What is the No Free Lunch Theorem, and what does it imply about ML algorithms?

📝

It states that no single algorithm performs best for all problems.

Algorithm performance depends on the specific data and task.

Question 30

Define an ensemble model and give one example.

📝

An ensemble model combines multiple individual models to improve accuracy and robustness.

Example: Random Forest (combines many decision trees).

Question 31

What is the purpose of data visualisation in exploratory data analysis (EDA)?

📝

It reveals trends, relationships, and anomalies, helping analysts understand data structure and communicate insights effectively.

Question 32

Explain what MapReduce does and how it helps with big data.

📝

Map: Splits large datasets into key-value pairs for parallel processing.

Reduce: Aggregates the intermediate results.

This allows distributed, scalable computation across many machines.

Question 33

Compare Hadoop and Spark in terms of processing method and speed.

📝

Hadoop: Batch, disk-based, slower; suitable for offline jobs.

Spark: In-memory, near real-time, faster for iterative analytics.

Question 34

Explain what metadata is and give one example related to image files.

📝

Metadata is data describing other data.

Example: EXIF metadata in photos—camera type, timestamp, GPS location, resolution.

Question 35

Describe Bell’s Law and give an example of a possible future computing class.

📝

Bell’s Law states that roughly every decade, new computer classes emerge through advances in technology.

Example: Wearable AI or quantum-edge devices as the next class after smartphones.

Question 36

What is data governance, and why is it important in organisations?

📝

Data governance defines policies for who can access, manage, and protect data.

It ensures ethical use, consistency, and compliance with regulations.

Question 37

Explain the difference between privacy, confidentiality, and security.

📝

Privacy: Control over how personal data is shared.

Confidentiality: Keeping sensitive information secret.

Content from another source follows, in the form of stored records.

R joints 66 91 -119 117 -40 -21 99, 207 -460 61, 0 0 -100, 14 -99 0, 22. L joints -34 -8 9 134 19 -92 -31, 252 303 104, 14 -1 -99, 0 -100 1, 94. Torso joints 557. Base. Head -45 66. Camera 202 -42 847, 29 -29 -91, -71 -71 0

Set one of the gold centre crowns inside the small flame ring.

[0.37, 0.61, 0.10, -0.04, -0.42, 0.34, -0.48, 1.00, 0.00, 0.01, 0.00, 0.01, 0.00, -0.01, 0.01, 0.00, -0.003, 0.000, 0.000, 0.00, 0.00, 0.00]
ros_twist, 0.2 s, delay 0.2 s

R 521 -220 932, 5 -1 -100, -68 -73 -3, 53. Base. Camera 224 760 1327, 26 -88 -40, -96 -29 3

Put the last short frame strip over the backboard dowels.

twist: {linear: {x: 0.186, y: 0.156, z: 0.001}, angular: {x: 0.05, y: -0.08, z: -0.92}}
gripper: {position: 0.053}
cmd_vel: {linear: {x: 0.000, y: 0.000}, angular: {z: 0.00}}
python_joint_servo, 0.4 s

Security: Technical protection preventing unauthorised access or misuse.

Question 38

What is an API and how can it be used to collect data for a project?

📝

An API (Application Programming Interface) lets software communicate with other systems.

Developers can request external data (e.g. weather API) for analysis.

Question 39

Explain one real-world use of machine learning in daily life.

📝

Machine learning powers everyday tools such as email spam filters, movie recommendations, and facial recognition on smartphones.

Question 40

What does a loss function measure and how is it used during training?

📝

A loss function measures the difference between predicted and actual values.

Training algorithms minimise this loss to improve model accuracy.